Lastly it amplifies the error in the sin() implementation by multiplying and taking the fraction.

I don't think this is a good hash function in the general case. The sin() is a black box, on the GPU, numerically. It should be possible to construct a much better one by taking almost any hash function and converting it. The hard part is to turn the typical integer operation used in cpu hashing into float (half or 32bit) or fixed point operations, but it should be possible.

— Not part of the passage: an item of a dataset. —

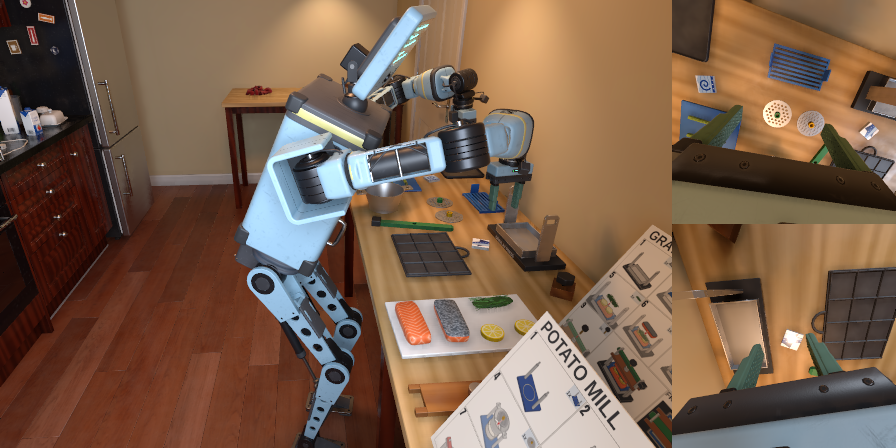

Again, the real problem with this as a hash function is that sin() is a black box.

Grumdrig
  • 16,588
  • 14
  • 58
  • 69
starmole
  • 4,974
  • 1
  • 28
  • 48
  • 1
    This doesn't answer the question about the origin, but I don't think it's really answerable. I'll accept this answer because of the illustrative graph. – Grumdrig Oct 30 '14 at 17:23
  • by black box, do you mean we don't know it yields consistent results? like a different gpu or maybe a driver could change the outcome? – toraman Dec 28 '21 at 10:57
  • 1
    @toraman a 'black box' is a process whose internal operations are inscrutable. While every other operation in the equation can be worked out independently, finding the sine value depends on the GPUs implementation, so the results are unpredictable (but will be consistent for any one implementation). – Barney May 09 '22 at 10:46
29

The origin is probably the paper: "On generating random numbers, with help of y= [(a+x)sin(bx)] mod 1", W.J.J. Rey, 22nd European Meeting of Statisticians and the 7th Vilnius Conference on Probability Theory and Mathematical Statistics, August 1998

EDIT: Since I can't find a copy of this paper and the "TestU01" reference may not be clear, here's the scheme as described in TestU01 in pseudo-C:

#define A1 ???
#define A2 ???
#define B1 pi*(sqrt(5.0)-1)/2
#define B2 ???

uint32_t n;   // position in the stream

double next() {
  double t = fract(A1     * sin(B1*n));
  double u = fract((A2+t) * sin(B2*t));
  n++;
  return u;
} 

where the only recommended constant value is the B1.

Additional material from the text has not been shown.